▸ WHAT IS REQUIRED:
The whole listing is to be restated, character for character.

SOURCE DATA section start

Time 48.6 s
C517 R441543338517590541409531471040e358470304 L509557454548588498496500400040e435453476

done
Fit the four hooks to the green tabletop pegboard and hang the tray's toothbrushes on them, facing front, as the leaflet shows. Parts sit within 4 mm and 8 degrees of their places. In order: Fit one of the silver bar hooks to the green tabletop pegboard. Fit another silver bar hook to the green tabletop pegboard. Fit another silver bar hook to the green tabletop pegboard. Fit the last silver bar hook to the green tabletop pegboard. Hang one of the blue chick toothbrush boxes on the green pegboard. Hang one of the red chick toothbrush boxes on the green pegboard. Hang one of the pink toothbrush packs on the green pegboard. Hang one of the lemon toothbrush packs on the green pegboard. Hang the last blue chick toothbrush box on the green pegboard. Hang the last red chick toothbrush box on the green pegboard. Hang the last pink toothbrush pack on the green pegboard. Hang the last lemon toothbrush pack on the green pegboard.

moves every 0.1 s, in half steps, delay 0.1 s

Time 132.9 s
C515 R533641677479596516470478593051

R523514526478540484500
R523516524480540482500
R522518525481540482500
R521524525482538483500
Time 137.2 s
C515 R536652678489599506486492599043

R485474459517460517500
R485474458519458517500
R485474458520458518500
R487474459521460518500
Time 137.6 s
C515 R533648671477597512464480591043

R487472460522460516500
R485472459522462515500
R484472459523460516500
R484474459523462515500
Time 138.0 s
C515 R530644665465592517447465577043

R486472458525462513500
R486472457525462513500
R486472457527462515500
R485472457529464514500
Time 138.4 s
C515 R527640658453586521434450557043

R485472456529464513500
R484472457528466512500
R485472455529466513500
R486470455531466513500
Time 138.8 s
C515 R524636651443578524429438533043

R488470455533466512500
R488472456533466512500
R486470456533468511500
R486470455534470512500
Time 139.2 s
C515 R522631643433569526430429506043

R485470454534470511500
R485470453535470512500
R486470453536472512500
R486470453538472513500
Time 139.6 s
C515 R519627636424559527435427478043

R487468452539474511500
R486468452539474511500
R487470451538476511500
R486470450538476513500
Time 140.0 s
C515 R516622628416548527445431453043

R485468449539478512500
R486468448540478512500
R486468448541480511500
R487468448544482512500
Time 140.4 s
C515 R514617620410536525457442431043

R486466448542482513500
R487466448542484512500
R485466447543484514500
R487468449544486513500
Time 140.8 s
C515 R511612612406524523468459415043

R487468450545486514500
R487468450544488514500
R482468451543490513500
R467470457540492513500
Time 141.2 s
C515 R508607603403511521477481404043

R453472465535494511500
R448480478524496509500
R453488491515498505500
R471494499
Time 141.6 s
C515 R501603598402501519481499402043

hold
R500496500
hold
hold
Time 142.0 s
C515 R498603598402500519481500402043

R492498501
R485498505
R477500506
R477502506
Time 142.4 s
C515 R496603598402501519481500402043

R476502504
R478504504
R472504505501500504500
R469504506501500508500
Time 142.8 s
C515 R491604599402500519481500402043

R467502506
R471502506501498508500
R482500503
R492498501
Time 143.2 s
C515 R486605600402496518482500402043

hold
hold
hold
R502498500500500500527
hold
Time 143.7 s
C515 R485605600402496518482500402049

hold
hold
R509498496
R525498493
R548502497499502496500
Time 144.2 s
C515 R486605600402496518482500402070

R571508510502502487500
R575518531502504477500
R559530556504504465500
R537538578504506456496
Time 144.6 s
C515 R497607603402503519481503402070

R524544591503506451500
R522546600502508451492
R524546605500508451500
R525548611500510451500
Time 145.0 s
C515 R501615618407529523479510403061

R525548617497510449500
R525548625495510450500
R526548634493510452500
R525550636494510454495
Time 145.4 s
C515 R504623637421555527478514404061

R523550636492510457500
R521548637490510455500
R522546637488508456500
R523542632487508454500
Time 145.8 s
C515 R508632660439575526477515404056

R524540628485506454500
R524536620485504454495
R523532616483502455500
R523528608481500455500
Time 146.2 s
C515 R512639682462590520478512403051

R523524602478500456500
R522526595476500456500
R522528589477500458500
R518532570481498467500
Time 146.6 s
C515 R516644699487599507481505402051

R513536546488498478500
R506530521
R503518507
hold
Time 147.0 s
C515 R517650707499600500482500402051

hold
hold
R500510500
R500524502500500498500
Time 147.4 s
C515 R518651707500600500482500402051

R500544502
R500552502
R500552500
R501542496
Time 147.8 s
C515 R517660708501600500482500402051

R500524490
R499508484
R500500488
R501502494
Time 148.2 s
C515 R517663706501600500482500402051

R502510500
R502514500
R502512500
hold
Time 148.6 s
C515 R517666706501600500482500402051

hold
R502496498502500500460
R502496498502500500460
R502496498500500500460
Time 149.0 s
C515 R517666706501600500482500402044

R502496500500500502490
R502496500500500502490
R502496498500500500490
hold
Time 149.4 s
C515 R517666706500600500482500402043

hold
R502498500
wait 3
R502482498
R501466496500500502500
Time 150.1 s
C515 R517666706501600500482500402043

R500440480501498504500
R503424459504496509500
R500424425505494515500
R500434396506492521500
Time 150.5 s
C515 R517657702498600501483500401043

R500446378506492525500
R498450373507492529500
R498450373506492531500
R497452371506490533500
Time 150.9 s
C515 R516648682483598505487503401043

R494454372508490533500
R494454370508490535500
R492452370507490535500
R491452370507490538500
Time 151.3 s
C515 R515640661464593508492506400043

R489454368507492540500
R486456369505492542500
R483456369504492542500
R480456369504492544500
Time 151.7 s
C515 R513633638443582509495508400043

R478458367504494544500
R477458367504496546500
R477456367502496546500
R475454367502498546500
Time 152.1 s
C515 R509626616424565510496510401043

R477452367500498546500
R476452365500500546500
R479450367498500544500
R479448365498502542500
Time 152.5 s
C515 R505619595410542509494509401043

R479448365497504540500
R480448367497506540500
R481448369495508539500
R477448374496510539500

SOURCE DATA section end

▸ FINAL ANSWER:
Time 48.6 s
C517 R441543338517590541409531471040e358470304 L509557454548588498496500400040e435453476

done
Fit the four hooks to the green tabletop pegboard and hang the tray's toothbrushes on them, facing front, as the leaflet shows. Parts sit within 4 mm and 8 degrees of their places. In order: Fit one of the silver bar hooks to the green tabletop pegboard. Fit another silver bar hook to the green tabletop pegboard. Fit another silver bar hook to the green tabletop pegboard. Fit the last silver bar hook to the green tabletop pegboard. Hang one of the blue chick toothbrush boxes on the green pegboard. Hang one of the red chick toothbrush boxes on the green pegboard. Hang one of the pink toothbrush packs on the green pegboard. Hang one of the lemon toothbrush packs on the green pegboard. Hang the last blue chick toothbrush box on the green pegboard. Hang the last red chick toothbrush box on the green pegboard. Hang the last pink toothbrush pack on the green pegboard. Hang the last lemon toothbrush pack on the green pegboard.

moves every 0.1 s, in half steps, delay 0.1 s

Time 132.9 s
C515 R533641677479596516470478593051

R523514526478540484500
R523516524480540482500
R522518525481540482500
R521524525482538483500
Time 137.2 s
C515 R536652678489599506486492599043

R485474459517460517500
R485474458519458517500
R485474458520458518500
R487474459521460518500
Time 137.6 s
C515 R533648671477597512464480591043

R487472460522460516500
R485472459522462515500
R484472459523460516500
R484474459523462515500
Time 138.0 s
C515 R530644665465592517447465577043

R486472458525462513500
R486472457525462513500
R486472457527462515500
R485472457529464514500
Time 138.4 s
C515 R527640658453586521434450557043

R485472456529464513500
R484472457528466512500
R485472455529466513500
R486470455531466513500
Time 138.8 s
C515 R524636651443578524429438533043

R488470455533466512500
R488472456533466512500
R486470456533468511500
R486470455534470512500
Time 139.2 s
C515 R522631643433569526430429506043

R485470454534470511500
R485470453535470512500
R486470453536472512500
R486470453538472513500
Time 139.6 s
C515 R519627636424559527435427478043

R487468452539474511500
R486468452539474511500
R487470451538476511500
R486470450538476513500
Time 140.0 s
C515 R516622628416548527445431453043

R485468449539478512500
R486468448540478512500
R486468448541480511500
R487468448544482512500
Time 140.4 s
C515 R514617620410536525457442431043

R486466448542482513500
R487466448542484512500
R485466447543484514500
R487468449544486513500
Time 140.8 s
C515 R511612612406524523468459415043

R487468450545486514500
R487468450544488514500
R482468451543490513500
R467470457540492513500
Time 141.2 s
C515 R508607603403511521477481404043

R453472465535494511500
R448480478524496509500
R453488491515498505500
R471494499
Time 141.6 s
C515 R501603598402501519481499402043

hold
R500496500
hold
hold
Time 142.0 s
C515 R498603598402500519481500402043

R492498501
R485498505
R477500506
R477502506
Time 142.4 s
C515 R496603598402501519481500402043

R476502504
R478504504
R472504505501500504500
R469504506501500508500
Time 142.8 s
C515 R491604599402500519481500402043

R467502506
R471502506501498508500
R482500503
R492498501
Time 143.2 s
C515 R486605600402496518482500402043

hold
hold
hold
R502498500500500500527
hold
Time 143.7 s
C515 R485605600402496518482500402049

hold
hold
R509498496
R525498493
R548502497499502496500
Time 144.2 s
C515 R486605600402496518482500402070

R571508510502502487500
R575518531502504477500
R559530556504504465500
R537538578504506456496
Time 144.6 s
C515 R497607603402503519481503402070

R524544591503506451500
R522546600502508451492
R524546605500508451500
R525548611500510451500
Time 145.0 s
C515 R501615618407529523479510403061

R525548617497510449500
R525548625495510450500
R526548634493510452500
R525550636494510454495
Time 145.4 s
C515 R504623637421555527478514404061

R523550636492510457500
R521548637490510455500
R522546637488508456500
R523542632487508454500
Time 145.8 s
C515 R508632660439575526477515404056

R524540628485506454500
R524536620485504454495
R523532616483502455500
R523528608481500455500
Time 146.2 s
C515 R512639682462590520478512403051

R523524602478500456500
R522526595476500456500
R522528589477500458500
R518532570481498467500
Time 146.6 s
C515 R516644699487599507481505402051

R513536546488498478500
R506530521
R503518507
hold
Time 147.0 s
C515 R517650707499600500482500402051

hold
hold
R500510500
R500524502500500498500
Time 147.4 s
C515 R518651707500600500482500402051

R500544502
R500552502
R500552500
R501542496
Time 147.8 s
C515 R517660708501600500482500402051

R500524490
R499508484
R500500488
R501502494
Time 148.2 s
C515 R517663706501600500482500402051

R502510500
R502514500
R502512500
hold
Time 148.6 s
C515 R517666706501600500482500402051

hold
R502496498502500500460
R502496498502500500460
R502496498500500500460
Time 149.0 s
C515 R517666706501600500482500402044

R502496500500500502490
R502496500500500502490
R502496498500500500490
hold
Time 149.4 s
C515 R517666706500600500482500402043

hold
R502498500
wait 3
R502482498
R501466496500500502500
Time 150.1 s
C515 R517666706501600500482500402043

R500440480501498504500
R503424459504496509500
R500424425505494515500
R500434396506492521500
Time 150.5 s
C515 R517657702498600501483500401043

R500446378506492525500
R498450373507492529500
R498450373506492531500
R497452371506490533500
Time 150.9 s
C515 R516648682483598505487503401043

R494454372508490533500
R494454370508490535500
R492452370507490535500
R491452370507490538500
Time 151.3 s
C515 R515640661464593508492506400043

R489454368507492540500
R486456369505492542500
R483456369504492542500
R480456369504492544500
Time 151.7 s
C515 R513633638443582509495508400043

R478458367504494544500
R477458367504496546500
R477456367502496546500
R475454367502498546500
Time 152.1 s
C515 R509626616424565510496510401043

R477452367500498546500
R476452365500500546500
R479450367498500544500
R479448365498502542500
Time 152.5 s
C515 R505619595410542509494509401043

R479448365497504540500
R480448367497506540500
R481448369495508539500
R477448374496510539500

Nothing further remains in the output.